Professor Archimedes Q. Porter: “Have you ever known a family not to be real?”

Last night we took a road trip to St. George, UT to see Tarzan at Tuacahn. Tarzan has always been one of my favorites. The music, the colors, the costumes! The story of a little boy raised by Apes that discovers he is really human. I have fond memories of when the Disney version came to theaters and I went with my Aunt Tel to the drive in movie to see it. However, as the opening song started and the actors took their places, I realized I was watching a very different story unfold before me than the story I had grown up with.

The songs were the same, the characters were the same, but I am not the same.

When Tyce was first placed in my arms, I remember looking at his tiny form and knowing that my life was forever changed for the better. My love for him was and is real. But with adoption comes insecurities.

There are insecurities in every level of the adoption triad. If you get on any adoption related group on Facebook, you’ll be bombarded with all those insecurities. But, that is what happens when you mold two families into one.

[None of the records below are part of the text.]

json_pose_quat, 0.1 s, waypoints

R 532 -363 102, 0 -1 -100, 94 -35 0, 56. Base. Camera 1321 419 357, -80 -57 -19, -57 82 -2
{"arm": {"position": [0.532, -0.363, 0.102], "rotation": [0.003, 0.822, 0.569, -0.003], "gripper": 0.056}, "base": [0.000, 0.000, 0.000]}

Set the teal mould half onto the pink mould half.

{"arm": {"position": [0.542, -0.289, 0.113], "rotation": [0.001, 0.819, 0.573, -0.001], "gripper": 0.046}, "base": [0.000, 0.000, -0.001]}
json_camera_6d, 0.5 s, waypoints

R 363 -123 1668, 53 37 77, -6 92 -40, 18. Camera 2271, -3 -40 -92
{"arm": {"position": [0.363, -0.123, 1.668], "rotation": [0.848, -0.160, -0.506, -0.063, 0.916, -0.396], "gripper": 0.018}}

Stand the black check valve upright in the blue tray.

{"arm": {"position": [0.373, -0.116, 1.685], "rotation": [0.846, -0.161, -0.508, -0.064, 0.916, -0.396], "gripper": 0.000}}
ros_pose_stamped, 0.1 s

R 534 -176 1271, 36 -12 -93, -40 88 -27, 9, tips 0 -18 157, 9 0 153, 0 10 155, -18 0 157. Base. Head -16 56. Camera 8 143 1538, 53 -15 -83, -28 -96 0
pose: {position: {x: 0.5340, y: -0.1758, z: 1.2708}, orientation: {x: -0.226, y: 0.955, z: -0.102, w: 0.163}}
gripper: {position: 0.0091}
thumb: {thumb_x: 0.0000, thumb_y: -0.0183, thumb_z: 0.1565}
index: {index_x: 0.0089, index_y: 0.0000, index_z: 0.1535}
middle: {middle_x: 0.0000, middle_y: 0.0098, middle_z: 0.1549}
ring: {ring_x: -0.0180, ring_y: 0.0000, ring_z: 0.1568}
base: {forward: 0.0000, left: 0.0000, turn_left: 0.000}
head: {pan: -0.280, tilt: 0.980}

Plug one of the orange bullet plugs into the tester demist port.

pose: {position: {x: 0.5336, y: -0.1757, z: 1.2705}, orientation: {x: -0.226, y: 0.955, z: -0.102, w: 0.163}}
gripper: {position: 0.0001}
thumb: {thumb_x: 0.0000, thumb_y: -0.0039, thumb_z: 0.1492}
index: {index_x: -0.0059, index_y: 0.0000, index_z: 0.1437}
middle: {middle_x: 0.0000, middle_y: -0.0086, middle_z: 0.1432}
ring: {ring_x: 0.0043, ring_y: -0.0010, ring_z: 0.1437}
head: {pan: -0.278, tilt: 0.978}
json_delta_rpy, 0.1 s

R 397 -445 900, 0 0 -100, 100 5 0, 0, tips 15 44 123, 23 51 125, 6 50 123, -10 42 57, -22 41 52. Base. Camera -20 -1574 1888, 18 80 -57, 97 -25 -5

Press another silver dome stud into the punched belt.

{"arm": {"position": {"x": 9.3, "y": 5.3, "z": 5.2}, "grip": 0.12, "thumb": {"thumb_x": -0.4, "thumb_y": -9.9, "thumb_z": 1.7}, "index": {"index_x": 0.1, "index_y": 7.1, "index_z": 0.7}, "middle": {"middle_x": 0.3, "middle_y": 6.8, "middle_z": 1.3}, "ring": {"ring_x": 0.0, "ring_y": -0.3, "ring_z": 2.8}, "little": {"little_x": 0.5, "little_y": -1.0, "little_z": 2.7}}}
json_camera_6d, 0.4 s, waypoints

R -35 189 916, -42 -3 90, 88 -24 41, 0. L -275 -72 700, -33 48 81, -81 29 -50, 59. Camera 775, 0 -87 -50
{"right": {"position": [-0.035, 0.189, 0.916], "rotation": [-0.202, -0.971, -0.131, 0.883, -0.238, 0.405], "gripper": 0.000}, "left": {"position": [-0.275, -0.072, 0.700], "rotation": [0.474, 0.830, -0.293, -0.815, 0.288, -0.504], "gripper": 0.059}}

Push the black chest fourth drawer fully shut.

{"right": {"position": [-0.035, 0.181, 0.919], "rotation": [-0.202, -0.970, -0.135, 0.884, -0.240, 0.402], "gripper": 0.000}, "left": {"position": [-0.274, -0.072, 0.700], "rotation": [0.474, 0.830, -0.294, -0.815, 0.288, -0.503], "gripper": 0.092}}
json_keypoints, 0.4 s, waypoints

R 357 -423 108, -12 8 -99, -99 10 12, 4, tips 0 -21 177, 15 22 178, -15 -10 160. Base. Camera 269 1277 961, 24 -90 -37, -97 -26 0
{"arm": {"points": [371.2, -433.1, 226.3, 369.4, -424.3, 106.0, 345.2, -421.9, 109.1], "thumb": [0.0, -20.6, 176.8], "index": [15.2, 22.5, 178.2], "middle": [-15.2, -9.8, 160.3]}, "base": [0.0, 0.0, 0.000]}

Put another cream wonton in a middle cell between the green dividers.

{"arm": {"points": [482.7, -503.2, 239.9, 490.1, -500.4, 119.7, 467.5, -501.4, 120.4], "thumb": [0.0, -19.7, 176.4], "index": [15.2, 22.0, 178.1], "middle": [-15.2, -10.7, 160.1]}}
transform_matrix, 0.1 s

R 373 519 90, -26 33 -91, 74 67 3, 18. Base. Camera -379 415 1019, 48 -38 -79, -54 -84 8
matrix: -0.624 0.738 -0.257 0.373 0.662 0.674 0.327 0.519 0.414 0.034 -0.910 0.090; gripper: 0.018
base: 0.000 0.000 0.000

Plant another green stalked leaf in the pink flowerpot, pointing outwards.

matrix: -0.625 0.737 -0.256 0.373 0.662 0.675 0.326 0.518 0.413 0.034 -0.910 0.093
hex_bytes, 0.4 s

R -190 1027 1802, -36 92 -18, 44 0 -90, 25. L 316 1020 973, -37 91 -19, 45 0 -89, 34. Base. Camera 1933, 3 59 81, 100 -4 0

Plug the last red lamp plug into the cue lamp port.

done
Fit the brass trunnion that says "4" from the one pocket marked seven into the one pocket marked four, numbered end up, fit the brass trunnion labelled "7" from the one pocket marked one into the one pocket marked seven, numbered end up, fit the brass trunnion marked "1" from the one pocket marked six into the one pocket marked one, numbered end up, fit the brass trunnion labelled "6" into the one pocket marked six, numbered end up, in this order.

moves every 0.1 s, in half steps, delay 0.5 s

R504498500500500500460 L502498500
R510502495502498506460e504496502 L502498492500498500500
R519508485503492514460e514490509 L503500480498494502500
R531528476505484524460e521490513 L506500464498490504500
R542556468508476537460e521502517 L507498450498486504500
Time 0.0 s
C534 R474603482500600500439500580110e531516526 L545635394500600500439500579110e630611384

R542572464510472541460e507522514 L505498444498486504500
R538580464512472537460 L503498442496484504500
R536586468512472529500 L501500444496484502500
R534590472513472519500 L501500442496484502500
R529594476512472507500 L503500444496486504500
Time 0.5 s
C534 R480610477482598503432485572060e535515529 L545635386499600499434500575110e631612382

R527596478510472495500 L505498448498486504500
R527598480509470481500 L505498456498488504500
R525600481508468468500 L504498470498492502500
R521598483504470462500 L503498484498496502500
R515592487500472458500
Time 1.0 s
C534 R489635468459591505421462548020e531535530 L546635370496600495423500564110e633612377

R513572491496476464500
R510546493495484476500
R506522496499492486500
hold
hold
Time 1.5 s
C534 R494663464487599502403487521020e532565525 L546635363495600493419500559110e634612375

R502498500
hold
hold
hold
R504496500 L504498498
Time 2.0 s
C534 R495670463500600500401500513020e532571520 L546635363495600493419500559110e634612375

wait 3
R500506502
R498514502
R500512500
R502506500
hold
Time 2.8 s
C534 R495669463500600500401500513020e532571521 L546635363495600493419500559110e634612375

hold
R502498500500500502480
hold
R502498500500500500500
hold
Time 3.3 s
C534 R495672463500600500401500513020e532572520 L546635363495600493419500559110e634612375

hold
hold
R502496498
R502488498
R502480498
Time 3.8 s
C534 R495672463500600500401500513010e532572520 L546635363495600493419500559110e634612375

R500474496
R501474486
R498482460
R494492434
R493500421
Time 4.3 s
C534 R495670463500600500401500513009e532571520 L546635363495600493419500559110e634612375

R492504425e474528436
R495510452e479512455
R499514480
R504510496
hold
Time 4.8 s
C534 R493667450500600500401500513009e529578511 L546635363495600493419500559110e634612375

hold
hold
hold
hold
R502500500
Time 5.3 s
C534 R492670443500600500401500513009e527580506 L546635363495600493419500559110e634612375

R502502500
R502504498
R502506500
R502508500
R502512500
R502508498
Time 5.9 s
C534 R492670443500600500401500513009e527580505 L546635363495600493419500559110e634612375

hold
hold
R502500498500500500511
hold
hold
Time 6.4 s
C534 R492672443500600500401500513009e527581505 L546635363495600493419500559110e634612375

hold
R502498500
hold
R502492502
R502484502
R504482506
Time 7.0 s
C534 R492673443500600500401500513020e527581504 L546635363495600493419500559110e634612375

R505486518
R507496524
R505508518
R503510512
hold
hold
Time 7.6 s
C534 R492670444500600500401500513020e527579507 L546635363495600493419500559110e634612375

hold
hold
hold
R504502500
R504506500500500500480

I’ve been really good about pushing past ignoring my own insecurities involving adoption. I joined a million adoption groups when we started the adoption process. I talked with birth mothers, adoptees, other adoptive families; A common theme seemed to be insecurities. I have learned so much and am learning so much more about perspective. My mind and heart were constantly on those birth families and adoptees that expressed the loss they felt.

I felt selfish in my happiness.

But for the first time in Tyce’s 10 months of life, while sitting there watching this musical performance, my insecurities hit me in full force.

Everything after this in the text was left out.